Alonso: I think they will say the lines more or less, but I cannot force them, and I’m not interested that they repeat lines that I wrote in Argentina sitting in my home. They know better how to say things, so I just let them do whatever they need to. Sadie remembered all the lines I wrote. We changed things, because maybe it was not the right word. When they had the long dialogue in the prison [in a scene where Sadie visits her incarcerated brother], they were perfect actors. We did the thing two, three, four times and they repeated the lines every time, just like professional actors.
Filmmaker: You’ve been a producer on your films in the past but not on this one, right?
Alonso: No, I have the Argentinian 10% of the production.
Filmmaker: What does producing mean to you?
Alonso: It used to help me more when I did my previous films, when I got money from my own government in Argentina. But now with inflation the money is not good enough, so I need to go and create these co-productions and involve more countries to have the amount of money that we thought we needed in order to shoot this. But producing for me is just a legal thing to transfer money to my bank account.
Filmmaker: Is the bird all computer effects?
Alonso: [nods]
Filmmaker: There’s no puppet or actual bird? It’s all computer generated?
Alonso: Yeah.
Filmmaker: How did you work with the artists on that?
Alonso: This is a new thing for me, I’ve never done this before. It takes a lot of fucking time [to] render things, I could not follow the process. But they would send me references about the movement, and once we finished the movement they put all their aesthetic [external details to complete the work], like feathers or whatever. But it takes a lot of time. That’s why we couldn’t present the film in time to Cannes, because the bird was not there.
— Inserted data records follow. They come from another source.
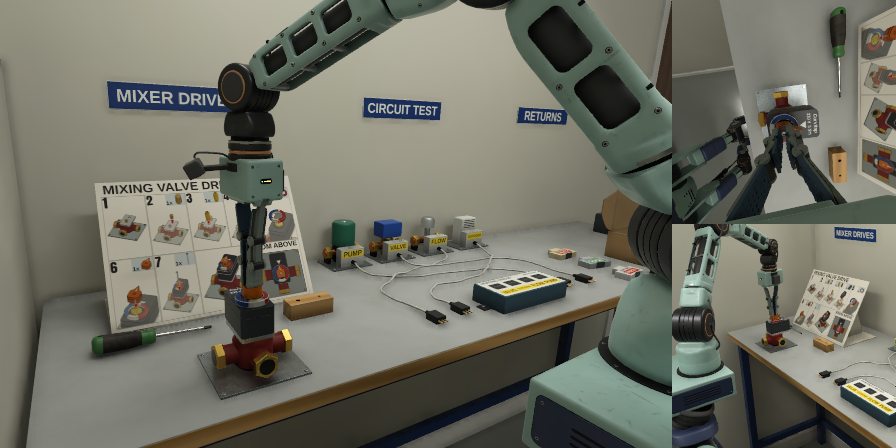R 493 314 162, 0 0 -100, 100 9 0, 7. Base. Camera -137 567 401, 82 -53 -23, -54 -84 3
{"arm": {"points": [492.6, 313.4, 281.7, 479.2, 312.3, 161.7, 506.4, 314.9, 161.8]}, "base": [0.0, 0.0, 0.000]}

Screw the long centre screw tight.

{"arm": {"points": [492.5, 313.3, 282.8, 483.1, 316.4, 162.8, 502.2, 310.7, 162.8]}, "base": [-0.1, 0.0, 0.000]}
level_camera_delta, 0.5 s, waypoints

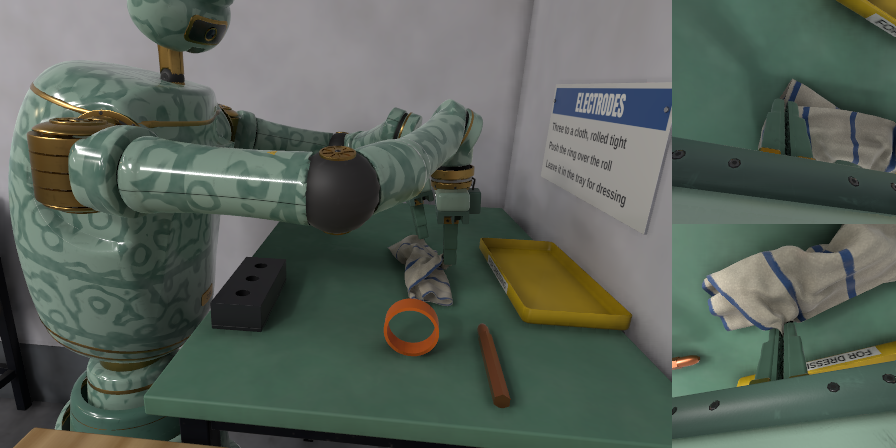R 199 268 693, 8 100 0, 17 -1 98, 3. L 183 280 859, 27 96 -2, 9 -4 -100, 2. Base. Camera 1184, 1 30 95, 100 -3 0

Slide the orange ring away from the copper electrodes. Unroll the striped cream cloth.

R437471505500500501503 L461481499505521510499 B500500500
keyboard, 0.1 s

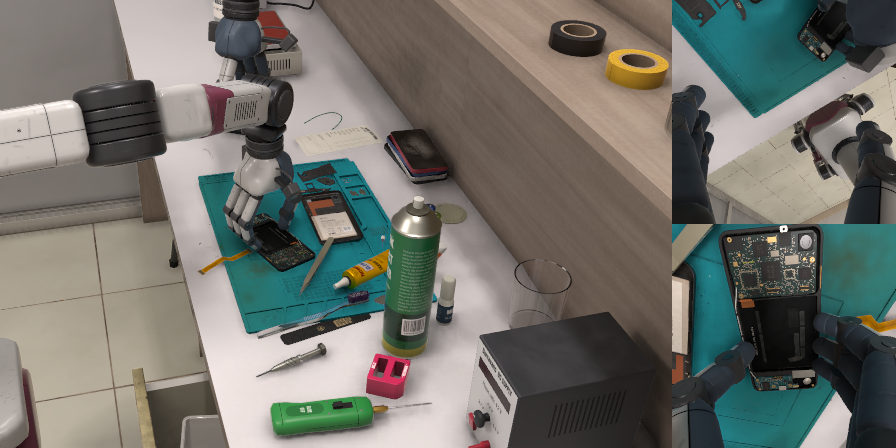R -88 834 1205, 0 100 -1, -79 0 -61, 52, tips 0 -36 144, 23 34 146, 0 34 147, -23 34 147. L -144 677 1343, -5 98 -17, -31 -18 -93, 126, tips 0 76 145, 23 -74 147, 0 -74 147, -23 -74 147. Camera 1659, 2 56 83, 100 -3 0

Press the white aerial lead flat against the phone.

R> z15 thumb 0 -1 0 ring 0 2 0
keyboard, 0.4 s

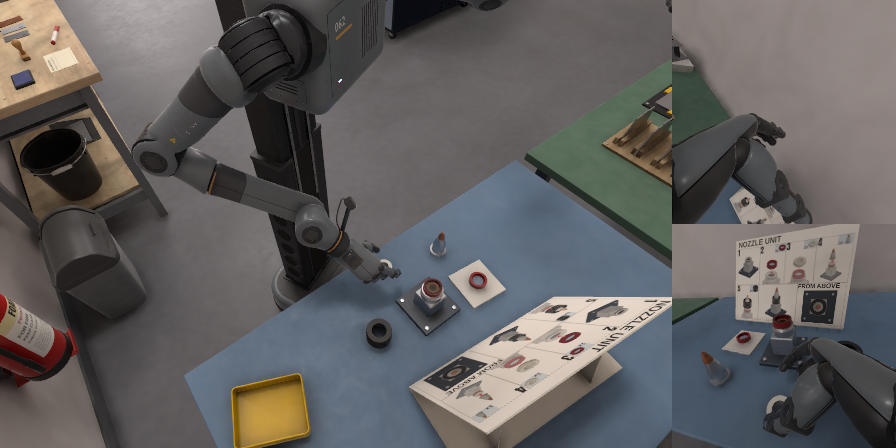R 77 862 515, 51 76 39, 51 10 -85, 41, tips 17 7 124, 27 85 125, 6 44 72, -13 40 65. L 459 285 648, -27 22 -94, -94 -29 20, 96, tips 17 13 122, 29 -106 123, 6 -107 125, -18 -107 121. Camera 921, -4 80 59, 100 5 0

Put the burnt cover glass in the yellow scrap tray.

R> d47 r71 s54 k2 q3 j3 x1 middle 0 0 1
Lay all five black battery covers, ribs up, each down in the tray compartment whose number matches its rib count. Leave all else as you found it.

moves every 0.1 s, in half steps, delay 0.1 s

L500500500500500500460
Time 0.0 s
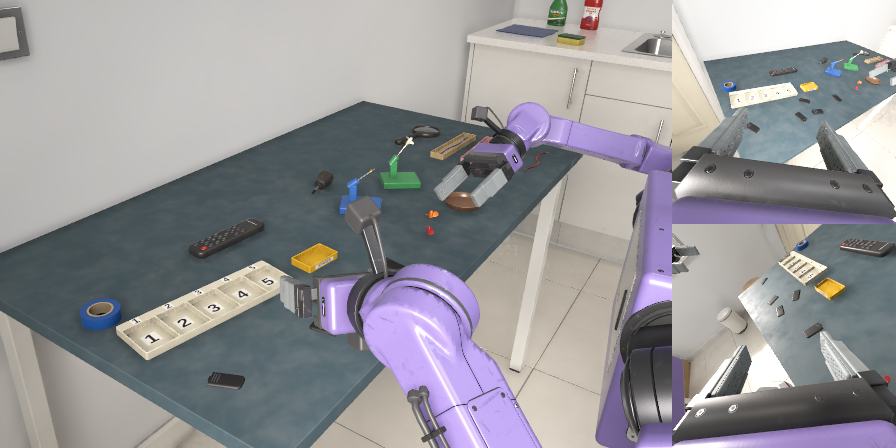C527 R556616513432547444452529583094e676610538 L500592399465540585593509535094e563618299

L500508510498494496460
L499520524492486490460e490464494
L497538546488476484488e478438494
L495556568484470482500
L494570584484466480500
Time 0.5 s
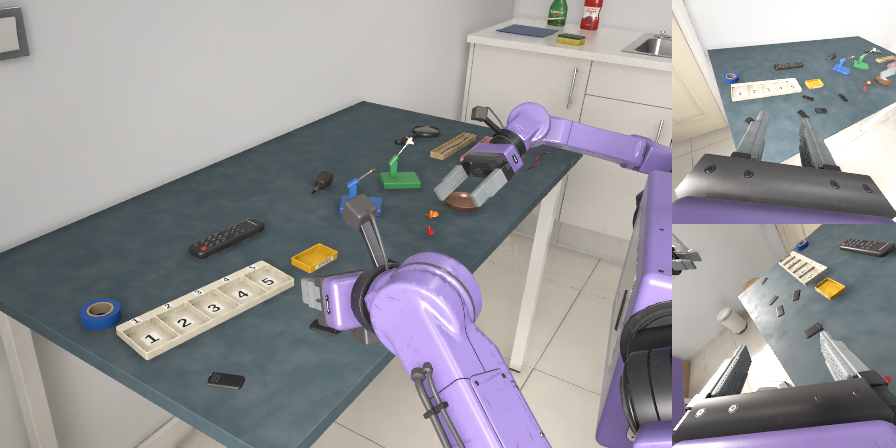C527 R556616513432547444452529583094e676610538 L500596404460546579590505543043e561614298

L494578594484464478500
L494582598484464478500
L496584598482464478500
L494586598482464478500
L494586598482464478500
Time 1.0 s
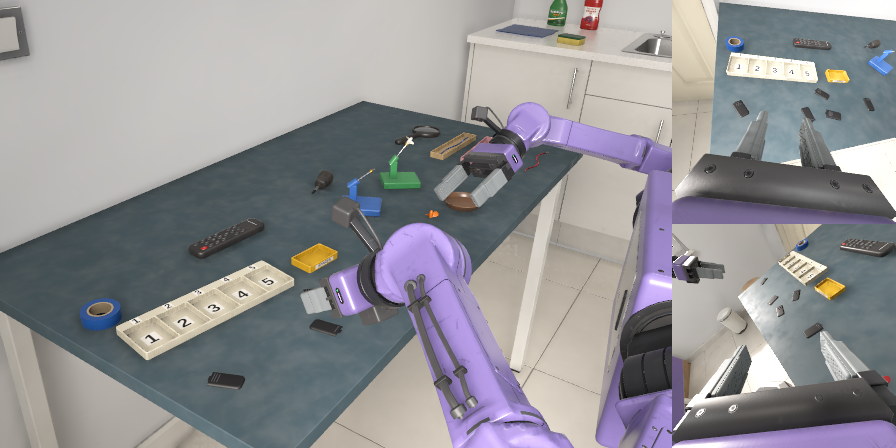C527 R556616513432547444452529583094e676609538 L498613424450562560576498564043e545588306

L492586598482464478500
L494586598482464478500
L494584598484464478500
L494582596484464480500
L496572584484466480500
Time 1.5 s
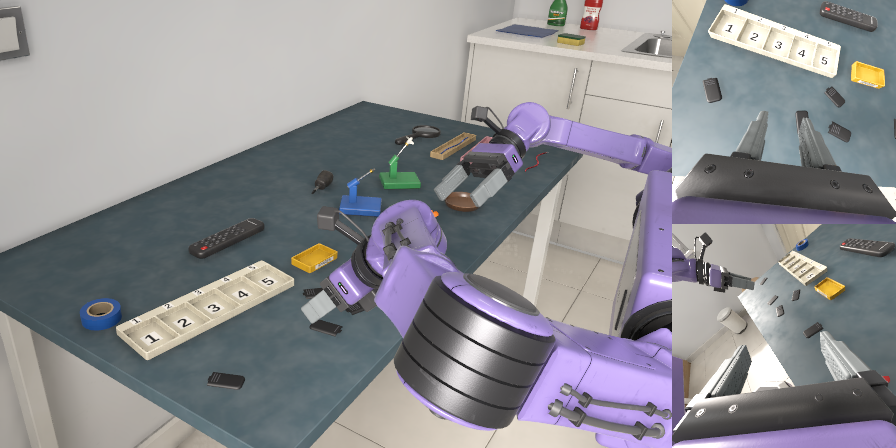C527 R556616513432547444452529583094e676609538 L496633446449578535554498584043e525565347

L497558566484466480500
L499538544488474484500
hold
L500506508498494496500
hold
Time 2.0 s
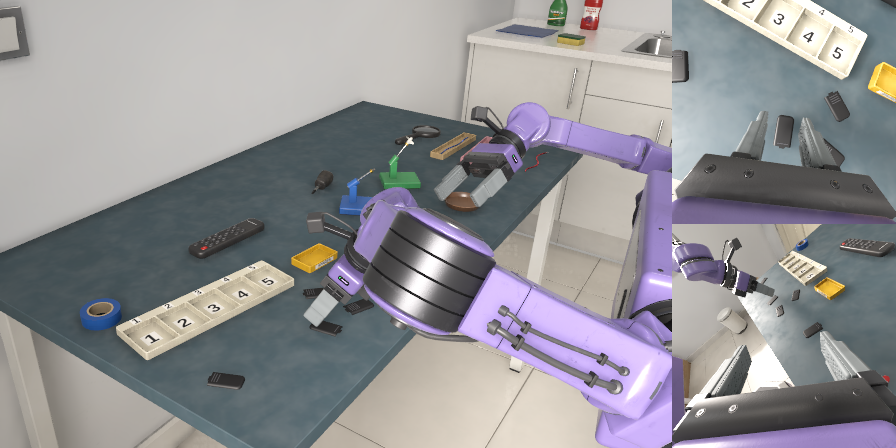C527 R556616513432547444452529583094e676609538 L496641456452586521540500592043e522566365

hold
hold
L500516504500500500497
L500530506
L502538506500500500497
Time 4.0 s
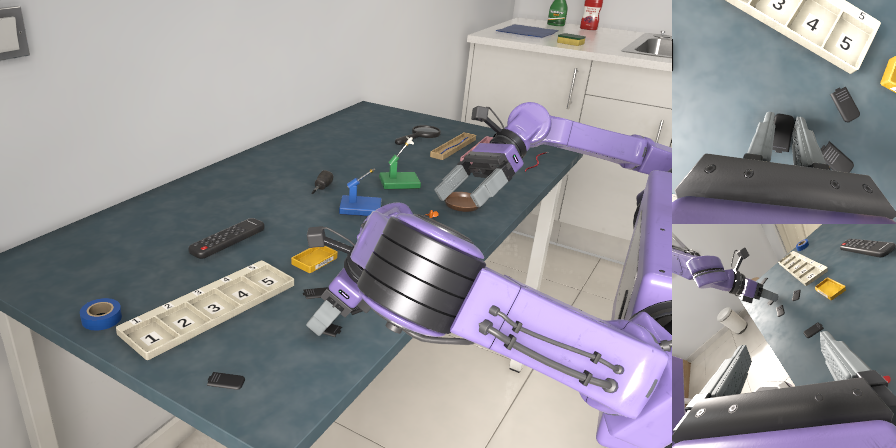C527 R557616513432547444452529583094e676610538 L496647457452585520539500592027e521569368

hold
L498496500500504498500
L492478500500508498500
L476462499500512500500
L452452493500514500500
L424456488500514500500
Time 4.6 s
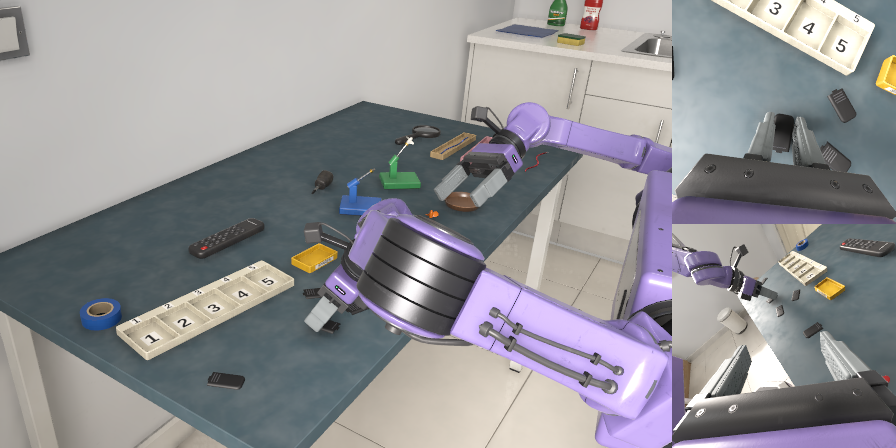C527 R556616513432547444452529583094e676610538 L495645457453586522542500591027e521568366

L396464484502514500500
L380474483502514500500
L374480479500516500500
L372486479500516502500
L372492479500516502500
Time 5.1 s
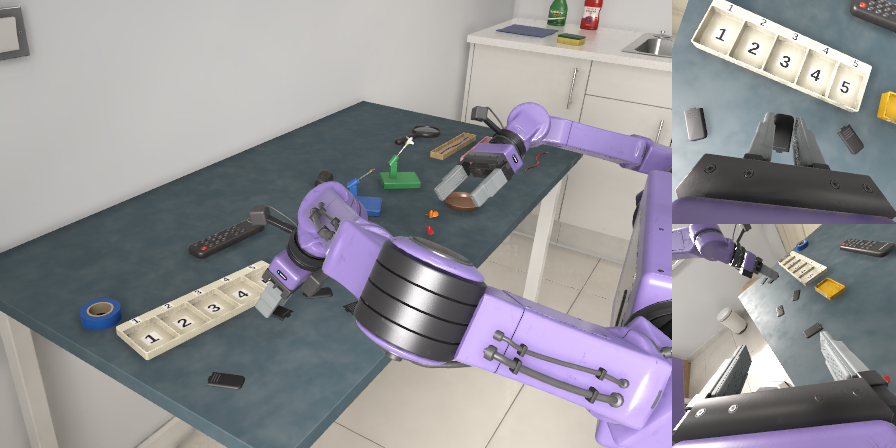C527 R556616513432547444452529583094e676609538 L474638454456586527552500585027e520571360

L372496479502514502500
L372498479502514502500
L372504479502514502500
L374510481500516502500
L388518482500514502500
We presented the film two weeks later than the deadline [to submit to the official competition]. Actually, the film they saw, they didn’t see the bird completely. The bird moved like a rock.
Filmmaker: So when was the bird done?
Alonso: A couple of weeks ago.
Filmmaker: Are you happy with how the bird looks?
Alonso: I don’t have any other options. [laughs] We needed to show the film. I think I’m quite happy. Maybe when it flies I’m less happy, but when it stays [still], it’s better.